Tutorial - a2e.ai

Tutorial: Getting Started with A2E Digital Human Video Synthesis Platform

Thank you for choosing the A2E Avatar Video Synthesis Platform. A2E’s avatar lip-sync and voice clone technology, developed since 2021, aims to be the simplest and most powerful avatar generation platform. Here, you can create your own AI avatar and voice, and then generate videos of your digital counterpart by simply typing text. Alternatively, you can use pre-made avatars and voices to create videos by configuring scripts.

Login

Use your gmail or email to log in at https://video.a2e.ai. Recommended browsers: Microsoft Edge or Chrome on desktop for the best experience.

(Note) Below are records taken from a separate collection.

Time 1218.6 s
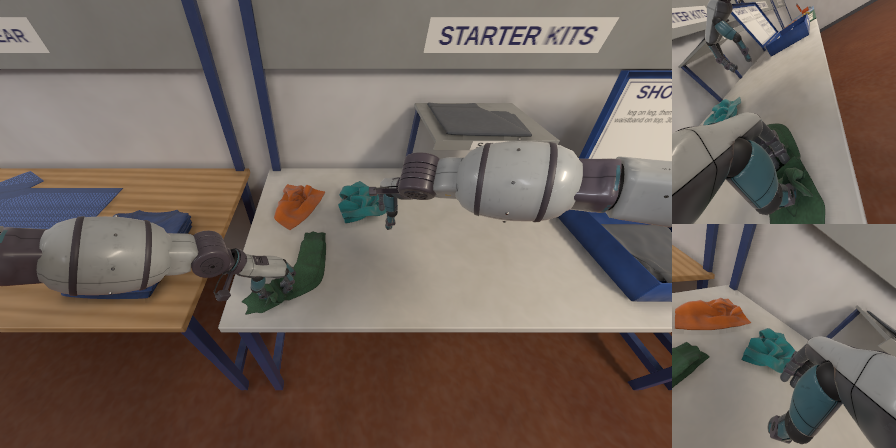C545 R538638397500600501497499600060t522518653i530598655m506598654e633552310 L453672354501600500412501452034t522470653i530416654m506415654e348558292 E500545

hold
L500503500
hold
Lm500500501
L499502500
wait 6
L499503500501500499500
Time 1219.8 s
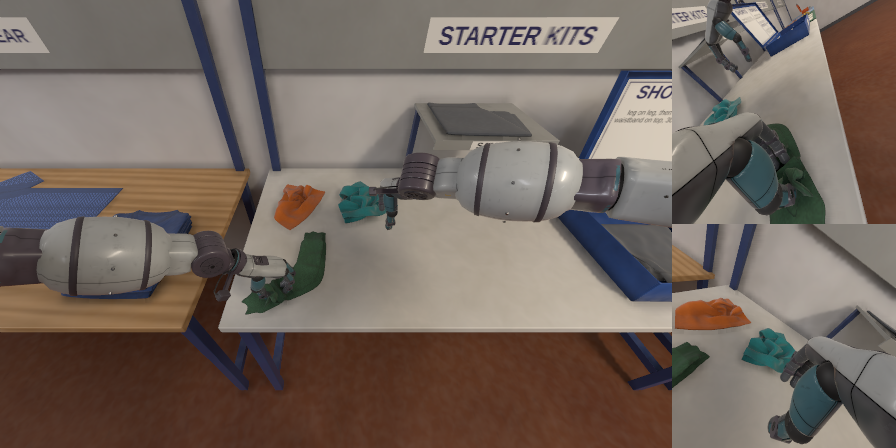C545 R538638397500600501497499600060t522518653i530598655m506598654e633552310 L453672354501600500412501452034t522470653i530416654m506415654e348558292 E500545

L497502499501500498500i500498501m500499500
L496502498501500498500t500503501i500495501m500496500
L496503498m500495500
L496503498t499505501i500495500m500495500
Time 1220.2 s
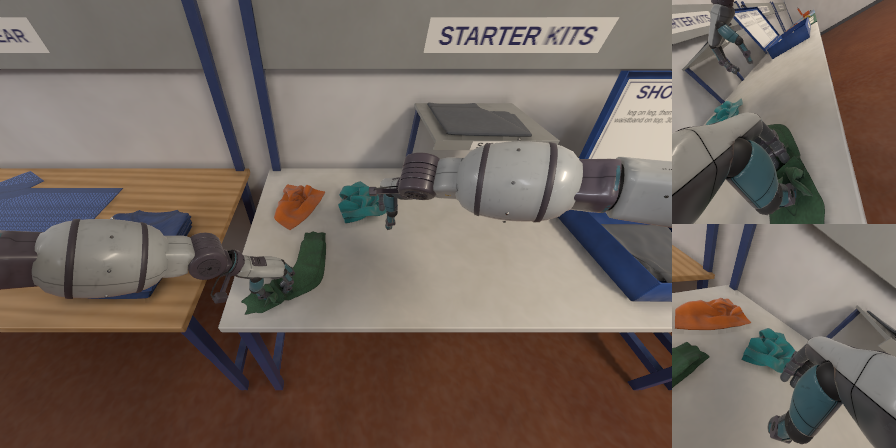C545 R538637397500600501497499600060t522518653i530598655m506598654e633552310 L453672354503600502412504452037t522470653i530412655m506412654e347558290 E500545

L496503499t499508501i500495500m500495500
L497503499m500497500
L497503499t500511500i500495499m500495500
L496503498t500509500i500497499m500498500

If you do not have an account yet, click “Register” to create a new account. If you have an invitation code, refer to the Q&A section for instructions on how to enter it.

For mobile users, access https://m.a2e.ai. Note: The mobile version has fewer features. If possible, use the desktop version.

Creating Your First Video

After logging in, try creating an avatar video:

Go to the “Create” module.
Name your video.
Input the script for the avatar to narrate.
Select the appropriate language and voice tone, then click “Preview Audio”.

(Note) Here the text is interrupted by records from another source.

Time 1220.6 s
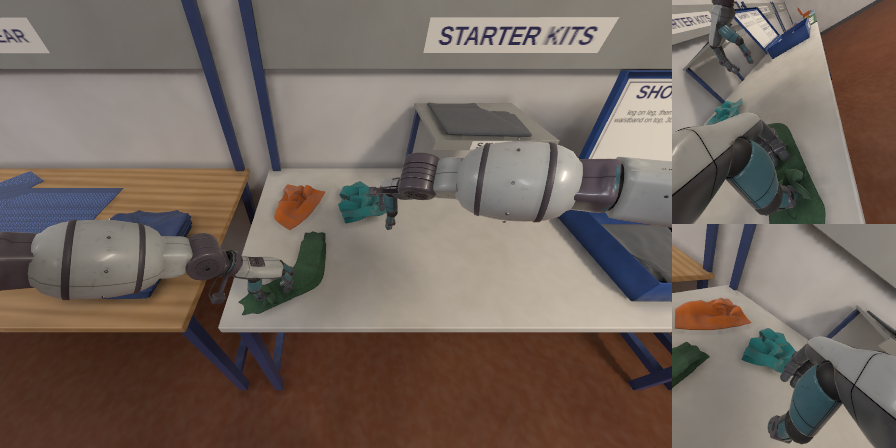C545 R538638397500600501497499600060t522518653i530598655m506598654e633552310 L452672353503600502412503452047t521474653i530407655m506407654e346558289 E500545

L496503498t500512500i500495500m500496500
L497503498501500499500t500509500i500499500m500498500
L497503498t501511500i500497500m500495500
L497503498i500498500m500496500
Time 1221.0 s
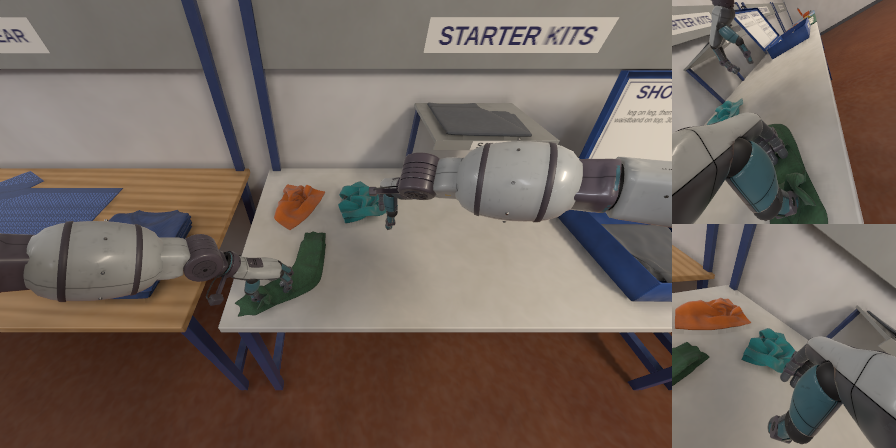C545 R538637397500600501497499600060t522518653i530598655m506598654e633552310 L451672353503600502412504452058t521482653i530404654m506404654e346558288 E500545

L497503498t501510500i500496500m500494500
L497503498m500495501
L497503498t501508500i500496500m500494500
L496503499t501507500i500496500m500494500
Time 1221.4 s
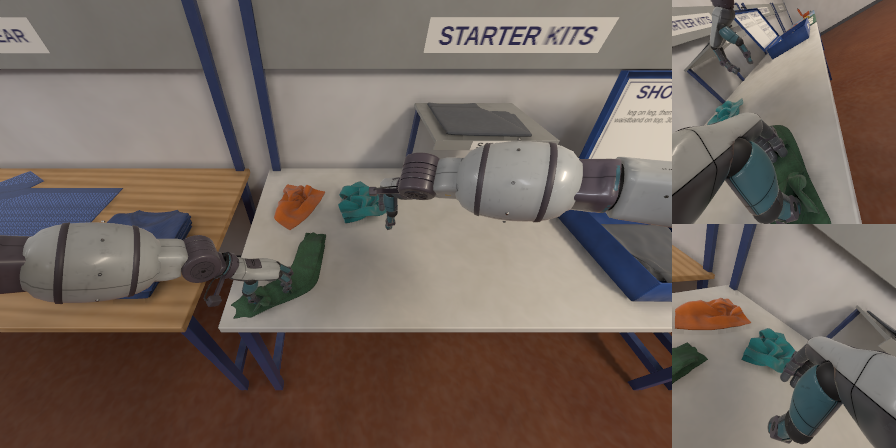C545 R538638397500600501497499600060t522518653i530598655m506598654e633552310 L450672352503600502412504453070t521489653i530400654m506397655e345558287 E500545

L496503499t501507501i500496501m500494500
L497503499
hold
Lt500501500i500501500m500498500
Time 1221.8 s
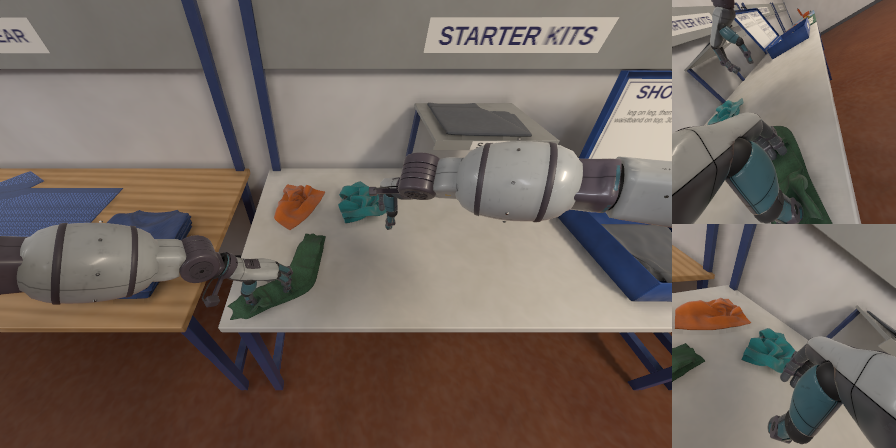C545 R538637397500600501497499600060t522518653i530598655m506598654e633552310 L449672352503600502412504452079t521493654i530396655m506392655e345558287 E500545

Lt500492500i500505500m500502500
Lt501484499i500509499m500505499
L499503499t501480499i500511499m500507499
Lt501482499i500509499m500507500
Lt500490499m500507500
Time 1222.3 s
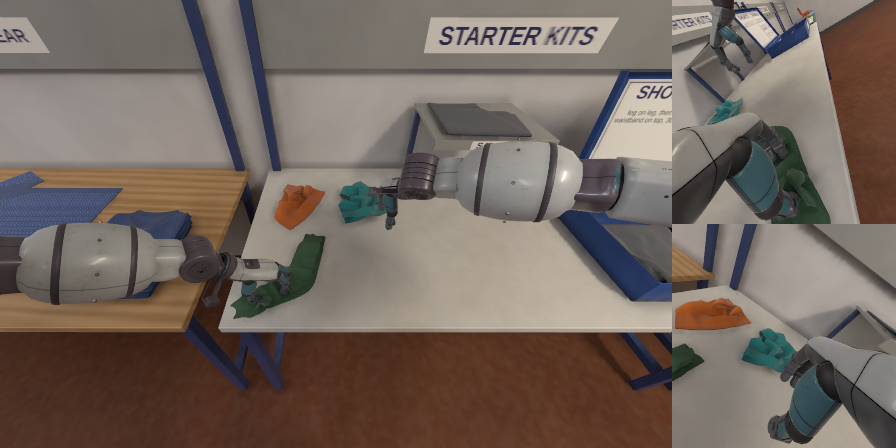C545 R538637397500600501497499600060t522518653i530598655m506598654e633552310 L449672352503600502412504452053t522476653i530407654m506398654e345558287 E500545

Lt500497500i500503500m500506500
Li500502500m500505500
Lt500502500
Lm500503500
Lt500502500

Upon successful audio preview, the button will change to “Create Video.” You’ll also hear the synthesized avatar’s voice on your computer.
The system will display the number of coins required to generate the video from the audio. If satisfied with the preview and coin cost, click “Synthesize Video” to generate the video.

The platform will redirect you to the results page, where you can download the video after a short wait.
To track progress and find completed videos, go to the “My Results” module.

Advanced Features for Video Synthesis

Choose Different Avatars

You can select:

My Avatars: Learn how to create your own avatar here.
Public Avatars: These are provided as examples for your reference. Note: these avatars may not have copyright or commercial use guarantees in your country.

Avatar Types: If you click “My Avatars”, you will find each avatar is labeled with ???? or ⚡.

• ???? Diamond: Results of “Continue Training”. These avatars are trained for higher quality lip-sync and realism. Learn how to do “continue training” here.

• ⚡ Lightning: Results of “Quick Preview”. It offers basic lip-sync quality. If you clicked “continue training”, but your training has not completed, you will find ⚡ too. In other words, only the completed “continue traininng” avatar will be labeled with ????. ⚡ Lightning is suitable for single-image generated avatars, or training videos without synchronized audio-lip-motion.

Choose a Voice

• Select a voice that matches your script. A2E supports dozens of languages and hundreds of voice tones.

• You can also use your cloned voice for dubbing. Learn how to create your own cloned voice here.

Automatic Caption

• If you would like to add captions to your video, enable “Caption” below the avatar video and configure the font, color, and background.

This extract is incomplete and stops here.